This is a copy of an email received by the Manadeel Waraq campaign for the defense of street children:
“Dear all, Today the hospital admitted a 3-year-old girl. Her mother and father brought her to the hospital saying she had fallen from the second floor. Upon examination, the physician issued a report with the following: ‘Both arms broken, concussion, cigarette burns all over the body, second-degree burns caused by an iron on both legs, deformities in the body where she had been bitten.’ We called the police and the parents were arrested.”
The simple string of words made me cry while translating this brief report for my article. The report is so cold in its lack of emotion — even factualness and rawness. But it had to be, because words cannot ever capture the feelings of the person who went to see this girl and wrote to us, reaching out for help.
Can words ever represent the fear, pain, cruelty and injustice that this 3-year-old girl suffered, is suffering and will continue to suffer? Damn words for being so limiting, damn the girl’s parents for their cruelty, and damn life for making them so heartless.
This email was sent to us, a group of individuals based around the world, who can do nothing but coordinate help.
Although we advocate real social change in disenfranchised children’s lives, we work on the premise that we will save one child at a time. But what’s left to save here?
We are a group of individuals working against a system bent on the victimization of children, a government whose every attempt to talk about children oppresses them further and a homeland whose children aren’t, and have never been, its priority.
As much as I possibly can, I try to write my articles without emotion, without coercing my readers to feel a certain way, and definitely without trying to portray a child simply as a victim, but as an agent who is capable of change, and of influencing his or her own world.

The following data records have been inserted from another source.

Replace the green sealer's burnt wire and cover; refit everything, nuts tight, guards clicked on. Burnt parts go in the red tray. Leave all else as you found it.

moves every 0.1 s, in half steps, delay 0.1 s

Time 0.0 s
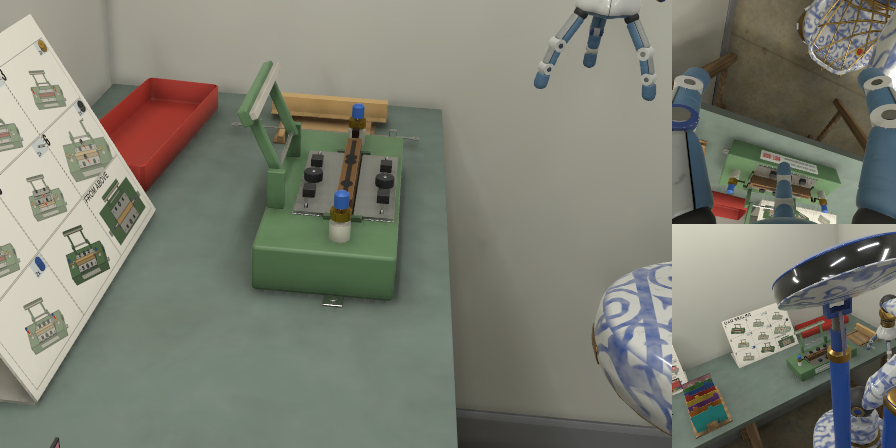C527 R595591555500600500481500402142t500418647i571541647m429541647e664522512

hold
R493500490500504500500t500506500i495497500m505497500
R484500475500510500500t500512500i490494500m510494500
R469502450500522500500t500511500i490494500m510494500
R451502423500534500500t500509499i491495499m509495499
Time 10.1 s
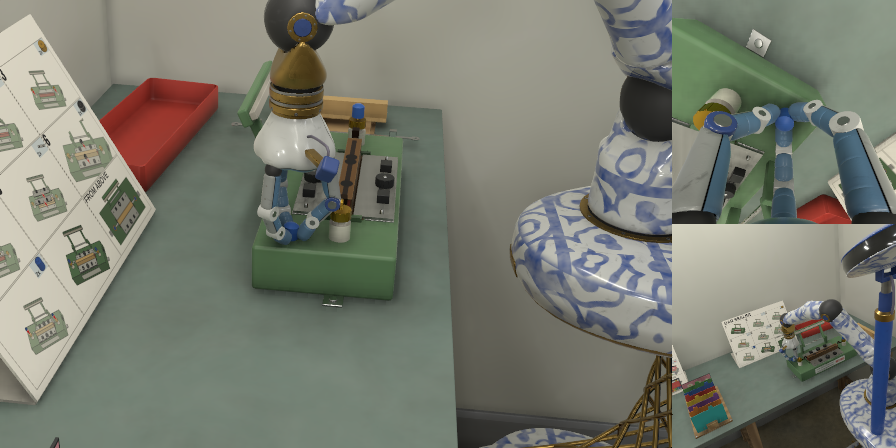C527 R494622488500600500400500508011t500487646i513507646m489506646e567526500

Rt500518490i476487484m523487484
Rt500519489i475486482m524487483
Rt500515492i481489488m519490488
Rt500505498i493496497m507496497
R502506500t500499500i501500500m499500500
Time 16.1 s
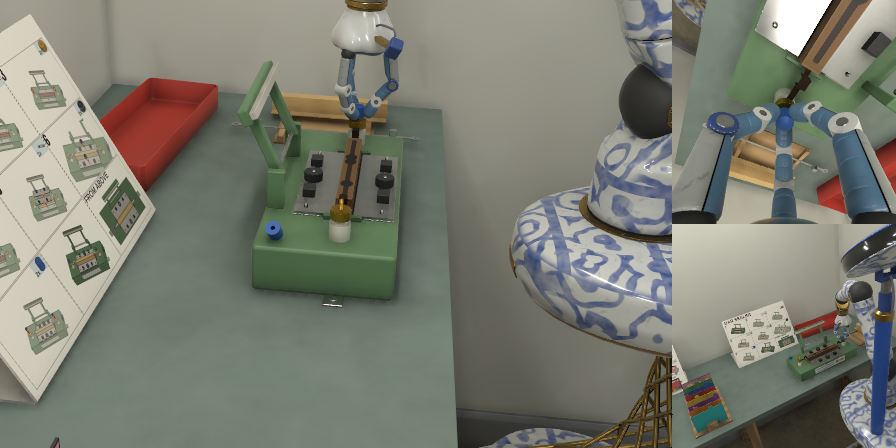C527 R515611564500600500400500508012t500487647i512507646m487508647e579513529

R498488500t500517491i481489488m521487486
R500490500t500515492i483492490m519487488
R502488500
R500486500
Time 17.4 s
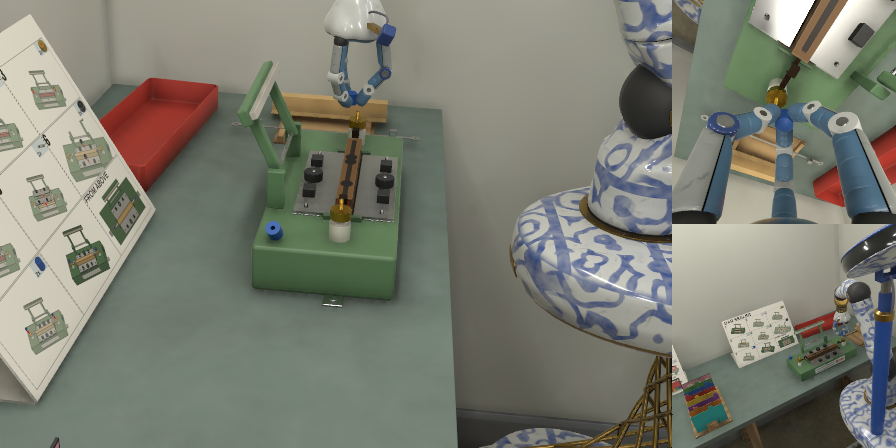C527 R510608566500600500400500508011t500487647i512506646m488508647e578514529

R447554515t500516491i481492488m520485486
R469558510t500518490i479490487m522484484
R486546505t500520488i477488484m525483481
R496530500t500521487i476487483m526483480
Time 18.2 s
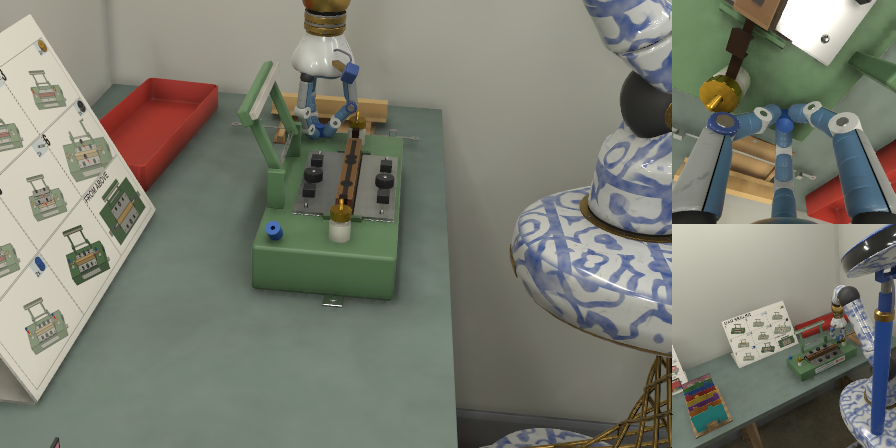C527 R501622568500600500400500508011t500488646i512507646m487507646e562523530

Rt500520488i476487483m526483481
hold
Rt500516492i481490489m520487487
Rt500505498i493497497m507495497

This is what I teach; this is what the new sociology of childhood is all about.
But this 3-year-old girl? How can I not ask you, dear reader, to cry with me? How can I not ask you whose victim she is?
I managed to enlist the help of one my heroes: Dr. Hany Hammam, a reconstructive cosmetic surgeon who performed a rape scar surgery for one of my girls. He said he would take care of this little girl.
Manadeel Waraq’s Amira Qotb also enlisted the help of the head of the Coalition for Children’s Rights in Egypt for the legal side of the case. Emails go back and forth proposing ideas about the shelter to which we could temporarily move the child. But then what?
If this little girl miraculously gets better, she will need two things that probably will not be available to her: psychological help, and shelter or alternative care. Perhaps with the amazing Twitter responses I got to my call for help, we’ll find the former.
But what about the latter? There are only two types of alternative child care systems in Egypt: orphanages for biological orphans and street children shelters for social orphans.
So what about abused children? What about foster care, kinship, adoption?
There is nowhere for this little girl to go if she gets better. Our Manadeel Waraq initiative cannot deal with this alone. And we cannot possibly continue working on a case-by-case basis.
We as a society must get together to be part of a deep effort to change the lot of children who suffer familial abuse — all of us.
This is what we need to do: We must admit that familial abuse — torture, incest and gendered violence — happens. We need to change the deep-rooted idea that children somehow “belong” to their parents, so that it is not society’s role to interfere on their behalf if they are threatened. And we must campaign for a foster-care system that is well-planned, structured and monitored.
If you think what I am calling for is unrealistic, please let me remind you that in 1988 it took just one Englishman, Richard Hemsley, to set up the first shelter for Egypt’s street children, after he learned that nursing homes and orphanages were the only forms of alternative care available in our country.
We need to be progressive. It will only take a few of us to look around and see the truth: that perhaps with a monitored foster-care system, we cannot only get appropriate shelter for our 3-year-old girl once she’s better, but a whole system that provides an alternative for other abused children.
Let’s keep the conversation going. Don’t think you cannot help. You can, we all can and we all have to.
It’s just a coincidence that it wasn’t you, as a baby, who was burnt and bitten. We each have a responsibility we can no longer ignore.
It seems that even a 3-year-old girl can be an agent for change, if only we let her be.
Nelly Ali is a human geographer doing her PhD at Birkbeck College, University of London. She works with street girls and young street mothers in Cairo.